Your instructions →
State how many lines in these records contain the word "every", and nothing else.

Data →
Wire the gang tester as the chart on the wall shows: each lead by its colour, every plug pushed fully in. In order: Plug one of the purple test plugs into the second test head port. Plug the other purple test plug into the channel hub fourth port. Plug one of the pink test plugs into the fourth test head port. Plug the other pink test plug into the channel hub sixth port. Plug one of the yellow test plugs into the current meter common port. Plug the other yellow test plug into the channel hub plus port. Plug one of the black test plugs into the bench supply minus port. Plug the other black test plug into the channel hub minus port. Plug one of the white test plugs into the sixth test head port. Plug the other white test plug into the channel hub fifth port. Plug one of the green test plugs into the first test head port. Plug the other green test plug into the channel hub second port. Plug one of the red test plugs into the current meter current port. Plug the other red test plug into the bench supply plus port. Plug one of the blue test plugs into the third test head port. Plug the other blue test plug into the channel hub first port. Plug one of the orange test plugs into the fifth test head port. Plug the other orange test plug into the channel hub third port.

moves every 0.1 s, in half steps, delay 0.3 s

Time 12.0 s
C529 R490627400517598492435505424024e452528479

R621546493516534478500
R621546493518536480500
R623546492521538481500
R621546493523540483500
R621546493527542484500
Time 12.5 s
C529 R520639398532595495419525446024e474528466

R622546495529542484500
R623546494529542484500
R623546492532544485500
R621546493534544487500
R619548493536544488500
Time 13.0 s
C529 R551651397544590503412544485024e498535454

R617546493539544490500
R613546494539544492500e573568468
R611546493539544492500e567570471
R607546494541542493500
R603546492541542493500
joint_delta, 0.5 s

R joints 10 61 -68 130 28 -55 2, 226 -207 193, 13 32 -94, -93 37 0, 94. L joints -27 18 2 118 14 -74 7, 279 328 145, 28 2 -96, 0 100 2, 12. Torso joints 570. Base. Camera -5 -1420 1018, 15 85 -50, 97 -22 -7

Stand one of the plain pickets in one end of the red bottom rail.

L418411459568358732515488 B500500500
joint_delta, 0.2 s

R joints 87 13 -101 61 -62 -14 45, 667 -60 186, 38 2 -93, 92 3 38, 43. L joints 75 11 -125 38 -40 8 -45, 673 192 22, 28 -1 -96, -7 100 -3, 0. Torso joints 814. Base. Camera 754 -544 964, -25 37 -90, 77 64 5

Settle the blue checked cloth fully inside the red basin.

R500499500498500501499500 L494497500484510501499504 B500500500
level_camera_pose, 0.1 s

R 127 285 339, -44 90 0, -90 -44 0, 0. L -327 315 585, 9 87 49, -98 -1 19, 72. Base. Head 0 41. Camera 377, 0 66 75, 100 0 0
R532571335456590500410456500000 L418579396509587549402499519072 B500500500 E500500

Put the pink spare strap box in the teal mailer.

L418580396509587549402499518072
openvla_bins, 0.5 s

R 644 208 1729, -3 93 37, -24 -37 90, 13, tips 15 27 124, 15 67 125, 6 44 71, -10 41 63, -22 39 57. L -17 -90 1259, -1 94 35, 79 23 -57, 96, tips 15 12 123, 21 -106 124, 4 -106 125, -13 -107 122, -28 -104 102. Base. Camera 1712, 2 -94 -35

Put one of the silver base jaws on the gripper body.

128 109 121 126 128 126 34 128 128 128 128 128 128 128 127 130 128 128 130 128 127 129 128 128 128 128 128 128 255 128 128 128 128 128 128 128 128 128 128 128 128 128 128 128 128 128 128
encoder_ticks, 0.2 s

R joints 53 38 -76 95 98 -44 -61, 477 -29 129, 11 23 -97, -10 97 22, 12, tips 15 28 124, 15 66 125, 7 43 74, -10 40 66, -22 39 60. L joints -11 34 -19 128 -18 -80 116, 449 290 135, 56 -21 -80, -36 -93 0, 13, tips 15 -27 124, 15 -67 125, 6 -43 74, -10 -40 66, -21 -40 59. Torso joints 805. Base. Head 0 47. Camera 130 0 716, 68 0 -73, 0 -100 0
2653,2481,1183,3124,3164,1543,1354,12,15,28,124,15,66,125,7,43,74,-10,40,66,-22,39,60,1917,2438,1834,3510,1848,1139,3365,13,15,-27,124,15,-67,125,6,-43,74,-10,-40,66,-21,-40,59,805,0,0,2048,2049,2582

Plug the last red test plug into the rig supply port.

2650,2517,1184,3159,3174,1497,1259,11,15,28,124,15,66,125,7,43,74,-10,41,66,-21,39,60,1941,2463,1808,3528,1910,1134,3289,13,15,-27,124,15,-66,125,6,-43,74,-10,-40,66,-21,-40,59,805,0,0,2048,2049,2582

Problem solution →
2